First, we investigate the  effect of change in the thickness of DNG metamaterial (dA) and NMP layer (dB), respectively, on the  optical reflectance spectra of APC at the normal incidence for the TE-polarized wave keeping other parameters fixed. Figure 3 shows the  optical reflectance spectra at a different thickness of the DNG material such as dA = 2, 4, 6 and 8 mm, respectively, for the azimuthal mode number m = 2, starting radius ρ0 = 30 mm, electron density of plasma layer ne = 6 × 1017 m–3 and dB = 3 mm. At the right side of the figure, an indicator of colours is shown which represents the  colour dependent reflectance of electromagnetic wave. If colours are close to blue (dark), they show that the  amount of reflectance decreases (transmittance increases), and if they become yellow (light), the  amount of reflectance increases (transmittance decreases). The position of the band gap (BG) centre lies at 3.45 GHz at m = 0 that is equivalent to the BG centre of 1D planar PC and is shown by a dashed line in all the figures. This is so because the geometric difference due to the curved interfaces in APC has no effect on the reflectance properties compared to the 1D planar PC at m = 0.

From Fig. 3(a) it can be observed that there exist two reflection bands (photonic band gaps) in a given frequency range for the selected parameters of APC. When the thickness of NMP layer is kept fixed at 3 mm, then by increasing the thickness of DNG metamaterial, the  width of both reflection bands decreases. The left edges of the first PBGs are shifted towards the low frequency side but the right edges remain almost at the same frequency, while in the second PBGs the left band edges lie almost at the same frequency but the right edges shift towards a  higher frequency side. One can say that the first PBG is red-shifted whereas the second PBG is blue-shifted by increasing the thickness of DNG material. The zoom portion of the reflectance panel in the frequency range 2.9 to 3.2 GHz is shown in Fig. 3(b).

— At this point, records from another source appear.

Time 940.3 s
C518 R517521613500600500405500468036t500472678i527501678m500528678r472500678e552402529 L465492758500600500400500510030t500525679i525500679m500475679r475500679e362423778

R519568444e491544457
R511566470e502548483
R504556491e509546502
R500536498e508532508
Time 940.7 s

As can be seen from the panel (3b), there few transmission peaks all have origin at frequency nearly equal to 3.13 GHz where the permeability of metamaterial layer becomes zero. The transmission peaks are very sharp for a  small thickness of the  DNG metamaterial layer but they increase slightly with an increase in the thickness.

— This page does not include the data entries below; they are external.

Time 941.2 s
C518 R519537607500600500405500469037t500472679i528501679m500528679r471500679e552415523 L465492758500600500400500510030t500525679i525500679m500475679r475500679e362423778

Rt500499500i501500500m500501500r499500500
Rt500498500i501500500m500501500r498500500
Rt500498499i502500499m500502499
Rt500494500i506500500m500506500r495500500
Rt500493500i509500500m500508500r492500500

Figure 4 demonstrates the  optical reflectance as a  function of frequency at different thicknesses of the NMP layer dB = 2, 4, 6 and 8 mm while the thickness of DNG material is kept fixed at 4 mm. The other parameters are the same as taken above. From the  study of reflectance spectra it is found that the  width of PBGs increases with increasing the  thickness of NMP layer which is opposite to the case when the thickness of DNG material is increased. Further, it is noticed that for smaller values of the thickness (dB < 5 mm) there are two PBGs, one with a  smaller and other with a  larger band width. But when the  thickness of NMP layer becomes greater than 5 mm, both PBGs merge with each other and a very broad reflection band is observed.

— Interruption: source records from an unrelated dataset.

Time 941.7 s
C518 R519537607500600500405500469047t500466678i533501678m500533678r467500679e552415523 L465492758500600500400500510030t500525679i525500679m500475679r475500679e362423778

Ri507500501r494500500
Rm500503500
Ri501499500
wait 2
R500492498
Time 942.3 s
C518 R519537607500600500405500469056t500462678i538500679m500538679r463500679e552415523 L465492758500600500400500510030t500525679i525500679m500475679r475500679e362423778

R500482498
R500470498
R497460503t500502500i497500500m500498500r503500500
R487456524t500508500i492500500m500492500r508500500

The important feature of the  above discussion is that the thickness of both layers has an appreciable influence on the position and width of reflection bands. The  trend of change in PBG with an increase in the thicknesses of the DNG metamaterial and NMP layer is of a different nature and in contrast to each other. Hence, it can be concluded that the presence of NMP layer causes the increase in PBG whereas the DNG layer reduces the PBG when the  thickness of a  respective layer is increased. These results suggest that the annular PC structure consisting of the DNG metamaterial and NMP layer can be used to design a narrow band and a broad band optical reflector in a low and high frequency region by the proper choice of structure parameters.

Now we will investigate the effect of change in the azimuthal mode number m on the reflectance spectra. The azimuthal mode number is an additional parameter for the  APC structure, in comparison to the plane photonic crystal, which controls the  position and width of reflection bands. Since the field solutions of cylindrical Bragg waves depend on the azimuthal mode number for both polarizations, therefore, the reflectance spectra of APC are greatly influenced by changes in the azimuthal mode number.

The optical reflectance for different azimuthal mode numbers m = 0, 1, 2, 3, 4 and 5, respectively, is illustrated in Fig. 5, for the parameters ρ0 = 30 mm, ne = 6 × 1017 m–3, dA = 4 mm and d= 3 mm, respectively. It is obvious from Fig. 5 that for m = 0, there exists a single reflection band but for m > 0 the reflection band gets splitted into two bands separated by a narrow line at the frequency nearly equal to 3.13 GHz. For the TE-reflectance, splitting of PBG occurs at the frequency equal to 3.13 GHz corresponding to the zero permeability value for m > 0. The occurrence of zero-µ gap is due to the radial component of the magnetic field of TE-polarized wave. The first PBG (lies at the lower frequency side) has a much smaller band width than the second PBG which lies at the higher frequency side. The first band lies at nearly 2.3 GHz and the second lies at nearly 4.6 GHz, for m = 0 which is equivalent to the 1D PC case. Further, by increasing the value of m the width of the second PBG increases and is shifted towards the higher frequency side, but in the first PBG band the width remains almost constant for the lower order mode. But for the higher azimuthal mode number, small transmission peaks in the  low frequency range disappear and cause the  broadening in the  PBG. Thus, the  width of the first PBG also increases for the higher azimuthal mode number but it is red-shifted in contrast to the second PBG which is blue-shifted.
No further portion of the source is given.